The other main thing is that, just as the internet has made communication of all types more effective and more widespread, the same is true for studying volcanoes. It used to be that any given volcano would have one or a small number of scientists who would study it. Then they would publish papers, and other people would look at those papers and learn from them and maybe comment on them, on a scale of decades. Now, you can have an eruption starting, and you could get 1000 geologists from around the world and other scientists and policymakers to all be working on that problem at the same time.
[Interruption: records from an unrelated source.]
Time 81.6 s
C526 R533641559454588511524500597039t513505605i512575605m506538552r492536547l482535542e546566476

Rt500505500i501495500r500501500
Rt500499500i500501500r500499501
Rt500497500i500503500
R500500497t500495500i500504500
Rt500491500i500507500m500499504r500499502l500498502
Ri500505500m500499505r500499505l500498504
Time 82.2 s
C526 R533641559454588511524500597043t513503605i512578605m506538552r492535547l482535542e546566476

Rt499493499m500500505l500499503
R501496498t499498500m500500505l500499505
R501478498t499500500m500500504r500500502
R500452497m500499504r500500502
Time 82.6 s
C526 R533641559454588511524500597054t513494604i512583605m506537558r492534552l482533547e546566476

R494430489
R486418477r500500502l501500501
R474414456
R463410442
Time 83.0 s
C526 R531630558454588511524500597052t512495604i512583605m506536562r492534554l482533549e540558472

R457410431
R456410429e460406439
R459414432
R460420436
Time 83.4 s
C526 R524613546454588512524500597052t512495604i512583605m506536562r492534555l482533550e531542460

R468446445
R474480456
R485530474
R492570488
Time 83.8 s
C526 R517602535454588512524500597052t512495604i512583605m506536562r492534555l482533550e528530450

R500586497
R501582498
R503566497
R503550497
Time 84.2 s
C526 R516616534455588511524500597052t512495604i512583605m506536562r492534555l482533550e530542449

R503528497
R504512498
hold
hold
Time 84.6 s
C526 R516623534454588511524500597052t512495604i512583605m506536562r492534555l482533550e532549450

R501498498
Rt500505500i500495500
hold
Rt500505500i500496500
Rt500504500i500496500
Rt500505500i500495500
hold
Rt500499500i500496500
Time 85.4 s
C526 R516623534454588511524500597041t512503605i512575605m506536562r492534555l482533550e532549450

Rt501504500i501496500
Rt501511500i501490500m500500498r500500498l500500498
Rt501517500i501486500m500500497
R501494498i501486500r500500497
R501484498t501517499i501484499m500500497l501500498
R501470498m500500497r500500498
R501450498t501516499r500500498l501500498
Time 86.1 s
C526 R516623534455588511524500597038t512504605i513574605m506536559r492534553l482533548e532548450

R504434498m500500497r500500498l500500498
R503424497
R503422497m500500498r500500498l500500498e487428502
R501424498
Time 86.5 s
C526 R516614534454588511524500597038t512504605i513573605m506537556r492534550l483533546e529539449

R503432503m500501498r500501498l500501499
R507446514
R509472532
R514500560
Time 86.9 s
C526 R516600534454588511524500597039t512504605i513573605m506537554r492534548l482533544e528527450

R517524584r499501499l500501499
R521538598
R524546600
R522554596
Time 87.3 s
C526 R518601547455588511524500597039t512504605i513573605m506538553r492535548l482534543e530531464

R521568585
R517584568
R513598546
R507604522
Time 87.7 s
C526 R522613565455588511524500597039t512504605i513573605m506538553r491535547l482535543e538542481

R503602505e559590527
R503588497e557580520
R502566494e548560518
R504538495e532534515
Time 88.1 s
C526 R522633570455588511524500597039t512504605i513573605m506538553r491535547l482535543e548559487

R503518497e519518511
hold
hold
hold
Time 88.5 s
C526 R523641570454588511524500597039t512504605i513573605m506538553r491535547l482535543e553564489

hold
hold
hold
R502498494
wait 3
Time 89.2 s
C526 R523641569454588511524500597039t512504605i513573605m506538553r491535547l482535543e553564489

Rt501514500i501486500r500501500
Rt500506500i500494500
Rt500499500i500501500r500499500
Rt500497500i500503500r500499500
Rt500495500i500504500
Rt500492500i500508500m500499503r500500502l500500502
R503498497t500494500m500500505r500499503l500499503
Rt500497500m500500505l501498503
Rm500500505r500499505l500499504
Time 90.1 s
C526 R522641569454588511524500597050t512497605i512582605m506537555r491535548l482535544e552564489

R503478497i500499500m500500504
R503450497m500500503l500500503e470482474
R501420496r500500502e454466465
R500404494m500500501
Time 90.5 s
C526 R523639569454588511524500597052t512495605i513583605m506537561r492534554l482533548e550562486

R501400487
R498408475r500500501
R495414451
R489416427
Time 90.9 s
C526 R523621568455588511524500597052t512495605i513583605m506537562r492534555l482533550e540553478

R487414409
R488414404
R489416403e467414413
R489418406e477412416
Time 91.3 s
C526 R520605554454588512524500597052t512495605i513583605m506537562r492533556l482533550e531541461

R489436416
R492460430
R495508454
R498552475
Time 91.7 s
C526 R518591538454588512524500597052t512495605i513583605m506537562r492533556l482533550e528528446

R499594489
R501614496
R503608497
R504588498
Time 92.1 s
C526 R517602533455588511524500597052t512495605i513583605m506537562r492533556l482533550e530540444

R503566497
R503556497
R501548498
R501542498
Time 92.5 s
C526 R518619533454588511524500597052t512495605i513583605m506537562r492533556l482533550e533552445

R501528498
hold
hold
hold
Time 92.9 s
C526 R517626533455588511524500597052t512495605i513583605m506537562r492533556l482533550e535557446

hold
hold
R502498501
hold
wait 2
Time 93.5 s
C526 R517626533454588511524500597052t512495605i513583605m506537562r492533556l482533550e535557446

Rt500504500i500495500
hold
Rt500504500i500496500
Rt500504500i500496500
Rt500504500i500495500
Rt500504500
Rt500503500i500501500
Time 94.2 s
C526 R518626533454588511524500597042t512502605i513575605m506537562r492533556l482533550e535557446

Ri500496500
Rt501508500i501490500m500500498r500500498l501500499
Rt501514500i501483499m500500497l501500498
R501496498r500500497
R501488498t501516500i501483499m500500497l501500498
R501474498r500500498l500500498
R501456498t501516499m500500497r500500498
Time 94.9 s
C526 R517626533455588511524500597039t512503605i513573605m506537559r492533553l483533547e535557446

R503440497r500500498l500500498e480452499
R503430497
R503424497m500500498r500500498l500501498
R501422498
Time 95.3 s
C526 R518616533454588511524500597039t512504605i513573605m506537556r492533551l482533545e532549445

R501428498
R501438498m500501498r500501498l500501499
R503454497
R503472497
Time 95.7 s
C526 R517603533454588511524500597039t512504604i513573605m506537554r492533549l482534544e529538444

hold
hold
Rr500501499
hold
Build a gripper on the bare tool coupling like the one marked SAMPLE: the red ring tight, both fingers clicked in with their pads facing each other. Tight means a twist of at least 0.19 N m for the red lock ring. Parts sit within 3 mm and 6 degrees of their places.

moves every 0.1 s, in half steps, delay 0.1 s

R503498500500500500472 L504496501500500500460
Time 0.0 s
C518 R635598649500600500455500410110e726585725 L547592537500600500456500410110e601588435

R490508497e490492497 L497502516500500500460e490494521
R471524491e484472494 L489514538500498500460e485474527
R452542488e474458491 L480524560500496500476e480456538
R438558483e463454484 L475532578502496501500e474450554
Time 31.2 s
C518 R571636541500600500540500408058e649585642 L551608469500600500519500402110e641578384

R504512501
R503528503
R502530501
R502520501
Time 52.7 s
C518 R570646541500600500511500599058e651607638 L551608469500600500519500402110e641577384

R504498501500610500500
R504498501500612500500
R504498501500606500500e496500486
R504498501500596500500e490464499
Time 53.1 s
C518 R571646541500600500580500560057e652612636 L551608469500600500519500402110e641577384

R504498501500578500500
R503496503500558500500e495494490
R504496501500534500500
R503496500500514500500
That really makes a large difference when we’re trying to understand very complicated, interdisciplinary problems that involve not just what the Earth is doing but how society is reacting to it – how things like climate change might be affecting those processes.
Miller: I understand that you finished your Ph.D. in 1979, just a year before Mount Saint Helens erupted. How did that affect the course of your entire career?
Fink: It had a huge impact. When Mount Saint Helens erupted on May 18, 1980, I was visiting my parents in the suburbs of New York. I got a call from a friend at the U.S. Geological Survey saying, “Hey, this thing just happened and you should plan to get out here.” My Ph.D. was about lava domes, which are features that come out after a big explosive eruption. Lava oozes out and can pile up over the vent area, and then sometimes those domes can collapse and generate dangerous pyroclastic flows. I had studied these things with prehistoric examples, and they were saying, “No, this is happening right now, and you should get out here.”
I was at Arizona State University at the time, and I wrote a small grant proposal to the National Science Foundation with a couple of other colleagues. We all went up to Saint Helens about three weeks after the May 18 eruption. Then, over the following six years after the explosions happened, a dome started growing in the crater of Saint Helens. It grew for six years. I had a student who studied that dome with me and with members of the U.S. Geological Survey. We got a number of publications out of it. We learned quite a bit from it.
The other thing that happened was, because that eruption was so visible in the United States, a number of students, geology students, moved into studying volcanoes. So, when I became a professor at ASU, there were a lot more students who were interested in studying with me than would have been the case 10 years earlier. I think, stepping back to this question of, how do we learn about how volcanoes erupt…
Miller: In just 30 seconds.
Fink: Sure. That was the example that showed us how a very distinct eruption like that could teach the entire field around the world about volcanic phenomena.
Miller: Jonathan Fink, thanks very much.
Fink: Thank you, Dave.
Miller: Jonathan Fink is a professor of geology and a volcanologist at Portland State University.